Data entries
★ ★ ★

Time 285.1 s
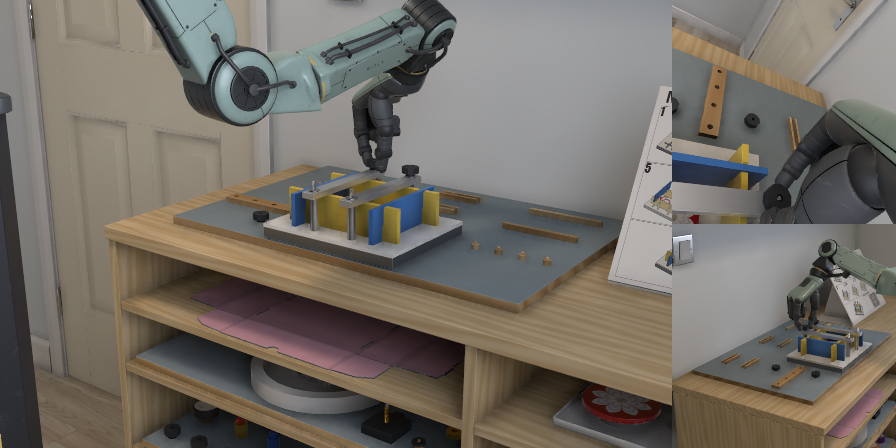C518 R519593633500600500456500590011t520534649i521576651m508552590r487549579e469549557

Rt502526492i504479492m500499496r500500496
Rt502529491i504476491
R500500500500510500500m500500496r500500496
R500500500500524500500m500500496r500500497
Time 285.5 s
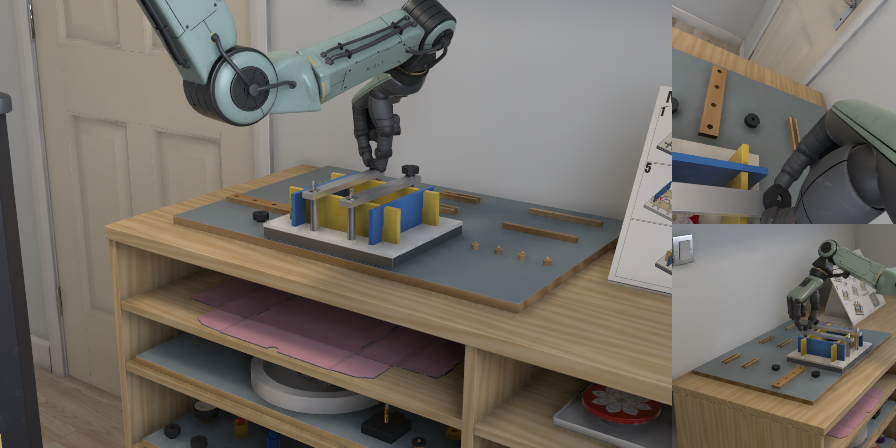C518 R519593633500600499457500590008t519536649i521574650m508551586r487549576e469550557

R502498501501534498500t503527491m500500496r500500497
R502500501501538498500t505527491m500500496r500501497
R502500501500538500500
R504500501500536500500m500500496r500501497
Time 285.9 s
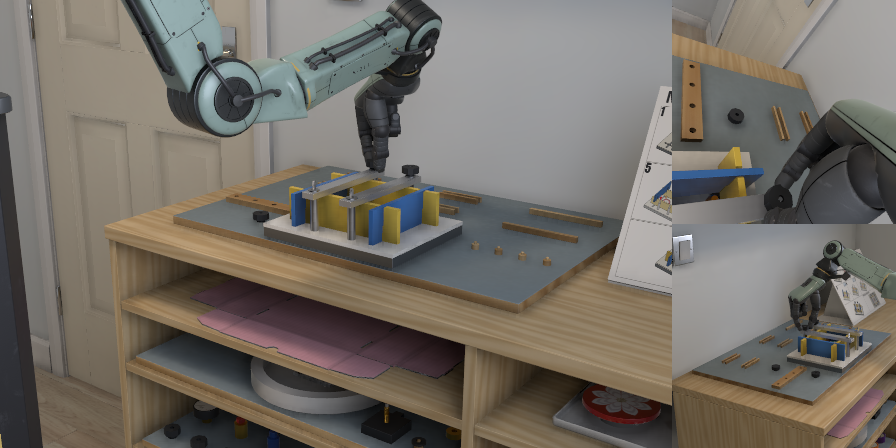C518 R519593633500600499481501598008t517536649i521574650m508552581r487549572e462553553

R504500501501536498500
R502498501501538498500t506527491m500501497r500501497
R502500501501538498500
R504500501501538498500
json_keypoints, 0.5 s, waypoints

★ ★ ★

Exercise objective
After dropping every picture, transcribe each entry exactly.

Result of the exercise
Time 285.1 s
C518 R519593633500600500456500590011t520534649i521576651m508552590r487549579e469549557

Rt502526492i504479492m500499496r500500496
Rt502529491i504476491
R500500500500510500500m500500496r500500496
R500500500500524500500m500500496r500500497
Time 285.5 s
C518 R519593633500600499457500590008t519536649i521574650m508551586r487549576e469550557

R502498501501534498500t503527491m500500496r500500497
R502500501501538498500t505527491m500500496r500501497
R502500501500538500500
R504500501500536500500m500500496r500501497
Time 285.9 s
C518 R519593633500600499481501598008t517536649i521574650m508552581r487549572e462553553

R504500501501536498500
R502498501501538498500t506527491m500501497r500501497
R502500501501538498500
R504500501501538498500
json_keypoints, 0.5 s, waypoints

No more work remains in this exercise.